SAAT | COLUMNIST : Melvyn Minnaar - The Artful Viewer
2009-03-14
New and Neglected at Iziko
The boss of the Iziko museums of Cape Town (there are twelve, in case you didn’t know, and the Xhosa word means ‘hearth’), Prof Jatti Bredenkamp, was on the radio the other day taking part in a phone-in programme.
He did a great job in as much as radio requires neat sentences, well-pronounced and expressive language. And, to be fair, he made a few interesting remarks - like his staff were working on an exhibition about Table Mountain (...).
But when an angry caller asked why the folk manning the Castle of Good Hope were so unfriendly and unhelpful, he did what all politicians do: he sounded at first deeply hurt and then promised to act immediately. Like all those skilled in politico sweet-talking ways, he cunningly shifted the blame. Why was the complainant using the public media and not speaking to him personally? We all know the strategy.
As it turns out, this artful viewer had been to the Castle the very previous day (to attend one of the lesser pieces in the Spier ‘Infecting the City’ festival). The place is in a pretty tatty condition (as is the façade of the SA National Gallery grand dame in the Gardens, by the way). Yet the Iziko staff seem to be doing their best in the general chaotic circumstances of the haphazard environment.
A day later, driving past in Muizenberg, a visitor asked about the decrepit-looking building that used to be the Natale Labia museum. The complicated story about how this gift to the nation became a bright satellite to the SANG and then fell out of favour and its ornate, pristine condition, is a sad Iziko chapter (though not only their fault).

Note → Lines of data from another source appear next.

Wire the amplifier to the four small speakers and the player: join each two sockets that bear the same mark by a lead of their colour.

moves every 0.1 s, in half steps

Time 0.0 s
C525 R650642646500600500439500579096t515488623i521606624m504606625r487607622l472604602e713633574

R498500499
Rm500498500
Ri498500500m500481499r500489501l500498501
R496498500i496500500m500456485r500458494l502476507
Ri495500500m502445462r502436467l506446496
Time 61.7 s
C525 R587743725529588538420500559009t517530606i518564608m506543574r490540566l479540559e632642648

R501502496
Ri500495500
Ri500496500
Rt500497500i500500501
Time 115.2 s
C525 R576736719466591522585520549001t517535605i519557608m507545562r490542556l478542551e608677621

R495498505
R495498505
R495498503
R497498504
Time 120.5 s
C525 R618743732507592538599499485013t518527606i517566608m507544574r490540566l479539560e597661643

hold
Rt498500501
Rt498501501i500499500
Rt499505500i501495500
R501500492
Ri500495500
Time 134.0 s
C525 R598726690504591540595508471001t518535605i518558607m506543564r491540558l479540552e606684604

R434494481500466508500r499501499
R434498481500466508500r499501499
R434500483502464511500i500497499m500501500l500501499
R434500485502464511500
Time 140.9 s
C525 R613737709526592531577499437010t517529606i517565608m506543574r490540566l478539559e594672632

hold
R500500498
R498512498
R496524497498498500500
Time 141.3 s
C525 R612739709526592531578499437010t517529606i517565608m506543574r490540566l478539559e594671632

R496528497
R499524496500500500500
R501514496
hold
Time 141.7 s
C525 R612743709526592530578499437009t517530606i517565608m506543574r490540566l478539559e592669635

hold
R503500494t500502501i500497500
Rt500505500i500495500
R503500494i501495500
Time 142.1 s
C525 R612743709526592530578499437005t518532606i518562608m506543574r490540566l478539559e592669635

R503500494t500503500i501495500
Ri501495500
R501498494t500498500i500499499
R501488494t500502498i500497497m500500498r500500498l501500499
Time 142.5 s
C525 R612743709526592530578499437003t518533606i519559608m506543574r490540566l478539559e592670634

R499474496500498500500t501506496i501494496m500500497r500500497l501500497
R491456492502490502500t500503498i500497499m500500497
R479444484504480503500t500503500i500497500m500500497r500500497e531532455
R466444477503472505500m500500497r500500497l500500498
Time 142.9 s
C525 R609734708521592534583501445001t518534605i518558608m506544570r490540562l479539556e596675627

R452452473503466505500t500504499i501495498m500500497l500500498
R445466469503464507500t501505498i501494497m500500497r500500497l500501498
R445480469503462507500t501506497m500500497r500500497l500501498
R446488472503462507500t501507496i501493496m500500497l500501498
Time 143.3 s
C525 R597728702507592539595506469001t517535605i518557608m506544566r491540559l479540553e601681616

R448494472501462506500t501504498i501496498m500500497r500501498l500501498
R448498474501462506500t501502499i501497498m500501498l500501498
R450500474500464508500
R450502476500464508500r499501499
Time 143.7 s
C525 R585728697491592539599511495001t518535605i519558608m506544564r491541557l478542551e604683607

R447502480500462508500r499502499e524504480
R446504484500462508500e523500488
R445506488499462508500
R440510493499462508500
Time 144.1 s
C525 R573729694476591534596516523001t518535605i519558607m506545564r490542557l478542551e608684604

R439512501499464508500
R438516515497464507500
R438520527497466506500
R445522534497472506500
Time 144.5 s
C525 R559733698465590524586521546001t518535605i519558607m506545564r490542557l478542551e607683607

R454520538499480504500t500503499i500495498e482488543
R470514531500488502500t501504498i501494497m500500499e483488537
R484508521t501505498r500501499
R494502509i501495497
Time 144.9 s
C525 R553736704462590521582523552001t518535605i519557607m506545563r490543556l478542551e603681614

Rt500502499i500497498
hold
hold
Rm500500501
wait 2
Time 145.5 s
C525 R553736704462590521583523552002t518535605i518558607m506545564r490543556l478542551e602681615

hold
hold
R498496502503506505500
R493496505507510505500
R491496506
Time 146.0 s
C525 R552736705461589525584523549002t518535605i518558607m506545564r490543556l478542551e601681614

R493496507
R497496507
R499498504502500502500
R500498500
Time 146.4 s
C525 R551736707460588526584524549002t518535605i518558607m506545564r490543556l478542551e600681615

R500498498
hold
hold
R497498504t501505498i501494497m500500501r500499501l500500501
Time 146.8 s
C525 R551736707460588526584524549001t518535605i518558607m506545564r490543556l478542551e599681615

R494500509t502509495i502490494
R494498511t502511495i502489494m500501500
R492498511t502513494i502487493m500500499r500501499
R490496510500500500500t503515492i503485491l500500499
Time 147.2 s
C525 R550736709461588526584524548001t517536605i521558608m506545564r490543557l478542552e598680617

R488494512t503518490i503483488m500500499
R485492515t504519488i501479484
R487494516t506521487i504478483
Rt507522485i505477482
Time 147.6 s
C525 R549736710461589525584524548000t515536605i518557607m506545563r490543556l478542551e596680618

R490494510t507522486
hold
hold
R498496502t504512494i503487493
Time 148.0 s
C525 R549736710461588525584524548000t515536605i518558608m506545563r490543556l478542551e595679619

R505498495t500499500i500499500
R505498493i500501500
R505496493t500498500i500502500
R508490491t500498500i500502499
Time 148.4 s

On radio Bredenkamp referred to the controversial Khoisan/Bushman diorama at the SA Museum which now has been boarded up for years. He promised that some sort of decision will be made within the next couple of months. For anyone who has been following this saga, it seems not only like an awfully long time, but plenty of procrastination. How difficult is it to put a sign up and explain the whole affair? Surely this is where curatorial suss kicks in?
Curatorial expertise, of course, is very much the talking point in art museum circles these past few months. With most of the country’s art museums within directors, one wonder whether this is a sign of the times. (Has money lured expertise away from those not-very-generous salaries? Or have public art institutions abdicated their role?)
This could be one of the reasons that Iziko took forever to find a replacement for Marilyn Martin. The colourful former director of the SA national collection retired in August as ‘director of art collections’(the bureaucratic title suited to the Iziko organogram). But one can just imagine the wheeling and dealing that went on behind the scenes to get the ‘right person’. (This is where art and politics cross.)
It wasn’t a happy time at the SANG without a director, but, let’s be fair, there have been some nice exhibitions (well, except the odd Intimate Distance) and the place is quite lively. (So is the SA Museum across the way.)
Just as February was ending, word got out (well, sort of - Iziko’s PR system is a little dysfunctional too and Bredenkamp didn’t announce it on radio) that Riason Naidoo has been appointed as director of art collections from May. A sigh of relief went though the Gardens. (Another, sad sigh, accompanied the departure of hardworking Cynthia Querido, Iziko’s press person.)
Not much is known about Naidoo, except, a week or so before, he featured (wearing a becoming outfit) in Jacques Pauw’s documentary about the opening of the Ahmed Baba Library in Timbuktu. We know from that that he gets along in French.
Durban born Naidoo, who has a MFA from Wits (2007), was project manager of the South Africa/Mali project which led to the building and that restoration project in Timbuktu. He has specialised in photography, having put together photographic shows on identity politics and memory. His exhibition The Indian in Drum magazine was a most recent project.
Let’s hope Naidoo brings along that boost of professional energy that Iziko (and art, in particular) can do with. Of course, the position (previously called director of the SANG) is one of great significance. Let’s wish him well.